Camille Pissarro’s painting ‘Woman hanging up the washing’, presents a very typical image of women, especially for the times. She is doing chores and along with this, while she does them there is a child near her, we assume it is her child or one that she is looking after. The subject has not been glamorised in any way. She is wearing dull, ordinary clothes and doing common work, although the background is quite lush, suggesting she could be a maid of some sort. Most paintings depicting women doing work have similar ideas to ‘Woman hanging up the washing’, for example Millets ‘The Gleaners’. The women are working doing common tasks that need to be done, they have not been glamorised or made to look particularly beautiful or relaxed. They are wearing common clothes and seem to be focused on what they are doing. Both these paintings, along with many realist and impressionist paintings showing women at work are of the working class, but the painting style does not create a dark, unhappy image of working class chores. ‘Woman hanging up the washing’ looks bright and sunny and the subjects of ‘The Gleaners’ do not appear to be tired or worn out, so although the women are not glamorised in these paintings, they are not made to seem sad or tired either, which is what we might expect.

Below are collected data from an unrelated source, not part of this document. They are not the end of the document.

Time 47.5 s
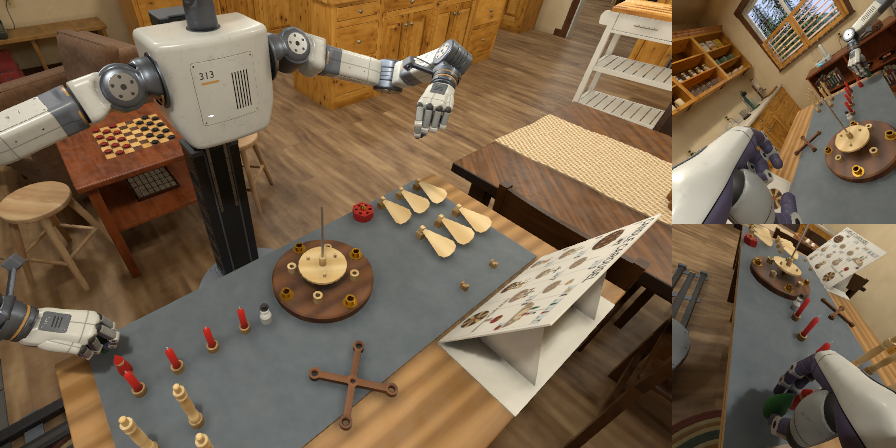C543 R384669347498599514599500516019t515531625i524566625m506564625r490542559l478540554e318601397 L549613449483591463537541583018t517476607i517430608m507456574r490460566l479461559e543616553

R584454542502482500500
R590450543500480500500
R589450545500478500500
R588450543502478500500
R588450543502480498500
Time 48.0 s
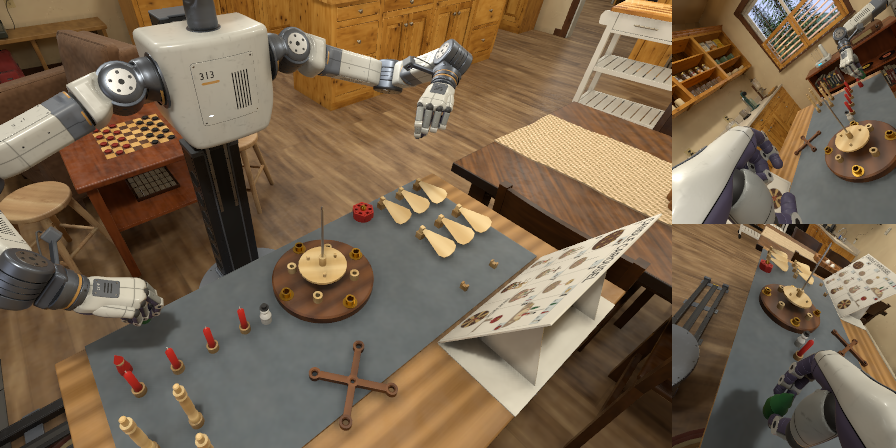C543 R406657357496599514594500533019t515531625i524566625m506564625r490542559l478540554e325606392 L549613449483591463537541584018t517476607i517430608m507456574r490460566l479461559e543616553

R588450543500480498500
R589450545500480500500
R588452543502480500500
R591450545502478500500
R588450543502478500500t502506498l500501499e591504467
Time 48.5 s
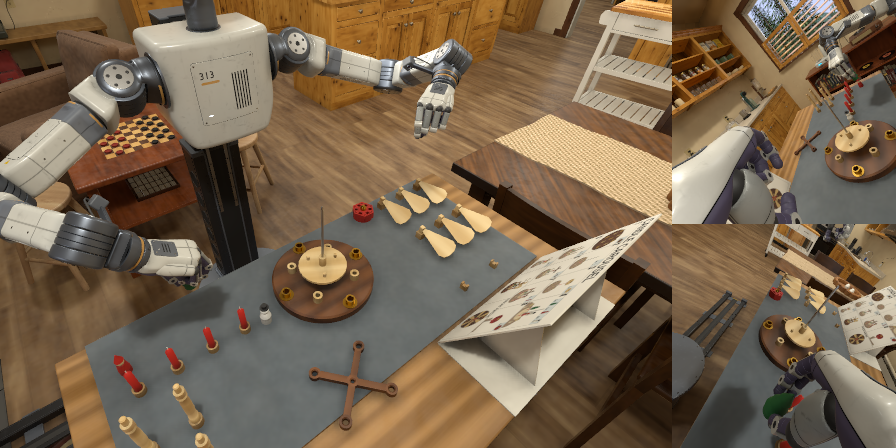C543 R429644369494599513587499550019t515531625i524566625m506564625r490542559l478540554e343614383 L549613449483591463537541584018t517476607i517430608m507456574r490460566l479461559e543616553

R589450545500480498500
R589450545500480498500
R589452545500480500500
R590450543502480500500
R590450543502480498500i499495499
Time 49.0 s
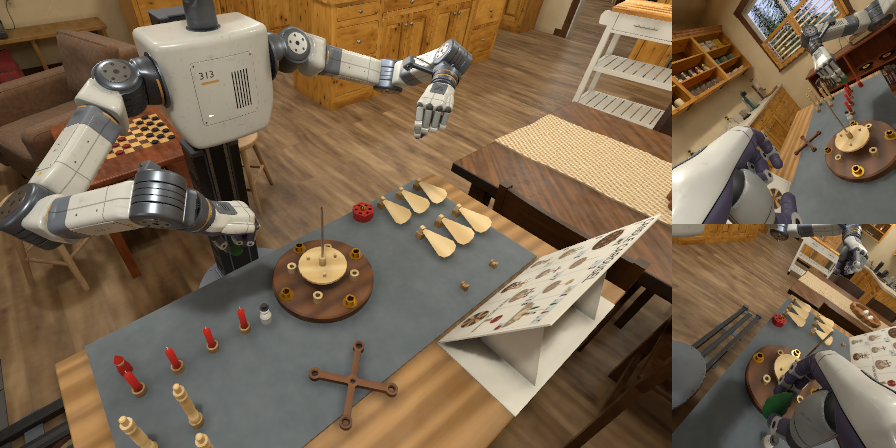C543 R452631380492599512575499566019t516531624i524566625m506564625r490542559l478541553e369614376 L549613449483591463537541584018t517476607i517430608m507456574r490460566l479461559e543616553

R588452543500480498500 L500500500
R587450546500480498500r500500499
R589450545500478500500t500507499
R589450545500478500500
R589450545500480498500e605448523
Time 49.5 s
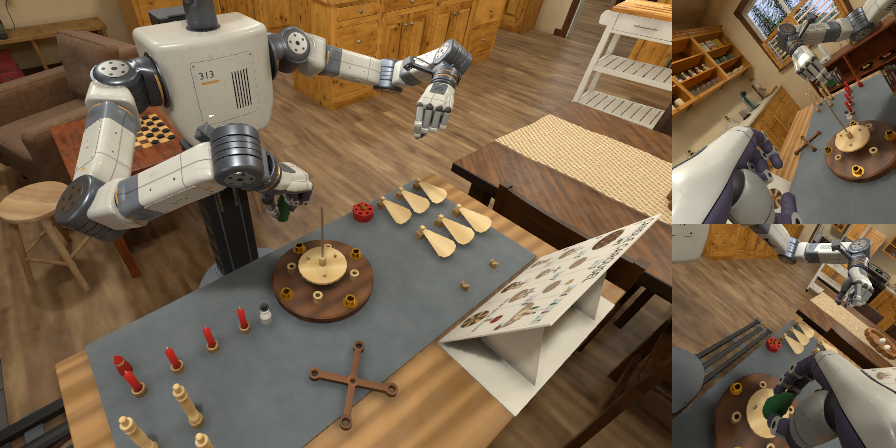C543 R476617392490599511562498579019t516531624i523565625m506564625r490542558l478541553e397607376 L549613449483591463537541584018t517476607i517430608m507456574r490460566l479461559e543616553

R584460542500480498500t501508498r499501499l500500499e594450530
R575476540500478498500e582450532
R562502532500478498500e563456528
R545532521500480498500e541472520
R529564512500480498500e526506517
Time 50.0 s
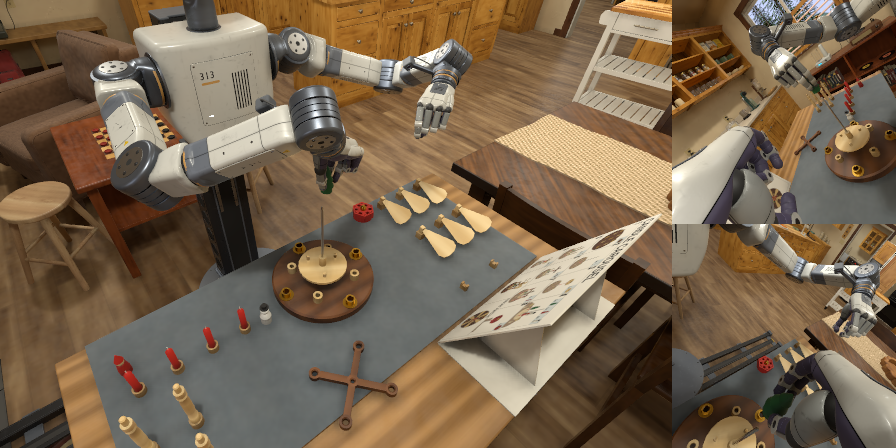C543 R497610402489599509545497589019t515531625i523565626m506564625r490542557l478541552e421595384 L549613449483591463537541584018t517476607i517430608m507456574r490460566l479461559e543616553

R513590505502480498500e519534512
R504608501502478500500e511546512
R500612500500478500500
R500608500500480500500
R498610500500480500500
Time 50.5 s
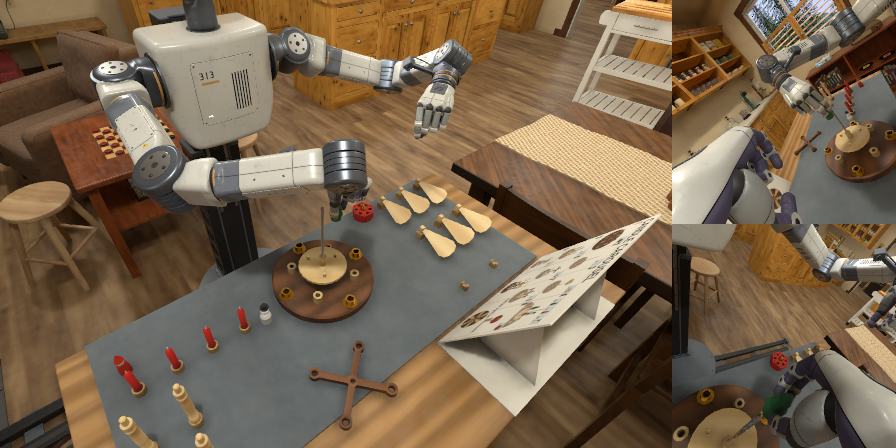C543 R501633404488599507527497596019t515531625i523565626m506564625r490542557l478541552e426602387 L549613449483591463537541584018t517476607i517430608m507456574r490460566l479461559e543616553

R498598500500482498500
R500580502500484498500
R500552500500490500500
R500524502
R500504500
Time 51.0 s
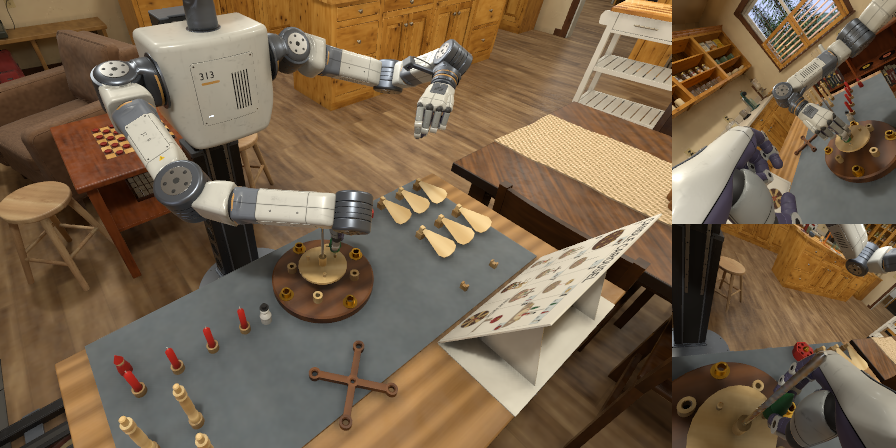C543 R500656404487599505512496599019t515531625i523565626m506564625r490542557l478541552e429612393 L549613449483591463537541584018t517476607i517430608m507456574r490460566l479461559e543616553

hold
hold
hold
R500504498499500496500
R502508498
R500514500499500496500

Other Impressionist and Realist paintings show women relaxing or bathing, sometimes also nude. Morisot’s ‘Lady at her toilette’ 1875, shows a woman in front of her mirror. This woman does appear to be very glamorous, wearing a big formal looking dress, jewellery and a very stylish hair do. She seems rich and upper class. We do not see her face, but from the way she is shown and the painting style, we almost automatically assume she is pretty and young. The colours used are pastels, making the scene very calm and relaxed. Manet’s ‘Olympia’ is another famous depiction of a woman relaxing. She looks very glamorous, even though she is naked, the way she is sitting, her jewellery and the fact the her maid is bringing her flowers, all make her look very sophisticated and feminine.
Overall, we can see two main ways that Impressionist and Realist artists presented woman, either working class women doing chores and working, or higher class women, sitting in front of mirror or relaxing. Either way, the images are never painting in a dark, unhappy style; the colours used are always bright and calm. The artists always seemed to present women in a positive way. Paintings such as ‘The cradle’ also show their maternal side. The nude paintings were not done in a sexual way, more of an insight to the intimate life of a woman, so the viewer feels like they are seeing something personal.